Я известный Художник, всю жизнь ходил по Тарусе, а вокруг красота! За месяц рисовал по тридцать этюдов для души каждый день, шёл на пленер и этюды писал. Если не нравилось – рвал исступлённо и рисовал всё, что нравилось: дома и поля, старые машины, собак, речку, деревья, людей, детей, стариков, их лица, и взгляд. Главное – нарисовать свет и душу, и моя рука набивалась. Вдохновение – это бескрайнее море! А уже дома я рисовал на холсте как настоящее чудо. Картины! Сто тысяч идей. Во мне всё бурлило и фонтанировало! Э-э-эх! А тут – бах, и три года рисовать не могу! Не-е-могу-у. Враз, как отрезало! Смотрю на холст и не вижу! И понять ничего не могу. Три года! И ни фига! Ни-че-го! Одна пустота – белый холст, в руках кисть, и я плачу слезами перед холстом. А время идёт. Бывает время очень дорогое, как золотые Patek Philipp, а денег нет, чтобы купить, а если купил, то бережёшь как самое святое; а бывает время бросовое и совершенно не нужное – идёт, как сквозь пальцы грязный песок. Три года не пишу, и время ушло моё, как тот дешёвый песок, а песок покупать не будет никто – дураков нет. Вот так. А что я? Сдал в аренду квартиру в Москве и запил, загулял, и полмира объездил, со всеми поругался, и нет ничего – нет вдохновения! Нет, и всё! Всё песок! Сделаю пару этюдов, и пустота, что-то сломалось внутри. А всё почему? Нет любви! Живу как трава. На былой славе живу, и беден сейчас, как голодный помоечный кот…

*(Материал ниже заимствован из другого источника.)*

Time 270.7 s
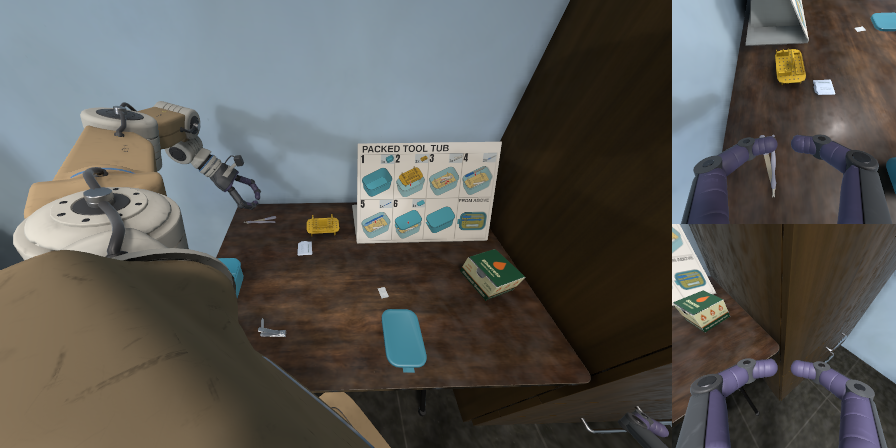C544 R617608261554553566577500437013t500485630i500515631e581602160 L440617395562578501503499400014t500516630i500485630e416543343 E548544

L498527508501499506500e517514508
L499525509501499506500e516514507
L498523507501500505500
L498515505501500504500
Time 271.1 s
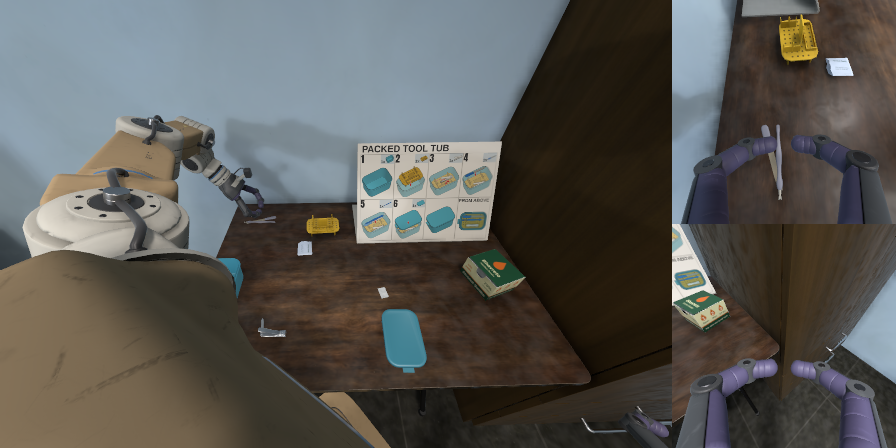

Я тут сумбурно всё вам говорю, но вы поймёте. Честно, друзья, мне деньги очень нужны, а у людей вокруг, соседей, тоже нет денег. Картины же мои стоят больших денег, им не купить, и теперь я вынужден продавать свои чувства за мелочь – то бишь старые картины за мелкую сумму, чтобы купить хлеба и краски, и цветы для девушек. Уф! Все ругают меня, говорят, пиши то-то вот так, а я один знаю, в чём мой талант, и указывать мне не надо! Не-На-До! (Художник остановился, вдруг обхватил свою голову, помолчал и продолжил). Я, Художник, всю свою жизнь думал о любви, но ответа, увы, я не нашёл. Ван Гог в приступе страха съел все свои краски, а у меня денег нет, и краски закончились, и сын мне не звонит. А я к тебе, друг, пришёл рассказать, что со мною намедни случилось. Да – случилось! Уф, всё тебе расскажу! Всё, как на Духу! И понял я, что любовь – это не только секс и постель, это настоящие чувства, счастье и горе, улыбки и вздохи вдвоём, и красивые сны. А беспокойство и жертвенность, любые лишения – всё человек может стерпеть ради сильной любви, и нет преград для неё… И я теперь жажду снова портреты и картины писать, и все о любви! Да, о любви! Видно, мой возраст и опыт пришёл, и в душе моей что-то открылось. Талант во мне! Не хочу и не буду больше открытки писать за большие огромные деньги! Нет там искусства, нет там любви. А любовь, я вам скажу, это не 11 минут секса, это ещё чувства и яркие краски вокруг секса или благодати, радость присутствия любимой подруги многие лета (Художник улыбнулся мечтательно, и лицо его просияло и наполнилось светлой внутренней красотою). А ещё любовь – это воспоминая о любимой и все необычные чувства до и после секса, и при этом они могут длиться вечно, годами, потому что человек – консерватор, и он может долго чувствовать и вспоминать радость любви, как вот она (он показал на Мэри) была счастлива с ним (и показал на Поэта). Постель – это миг. А долгий путь счастья рука об руку – это есть божественный кайф двух сердец. Но чувства и реальная жизнь живут в разных плоскостях, параллельны они – материальные и чувствительные миры нашей жизни редко пересекаются. Ах, как я любил! Невероятно! Мэри, вы ослепительно прекрасны! Воплощение земной красоты! Позвольте поцеловать в щёчку вас? И вашу ручку.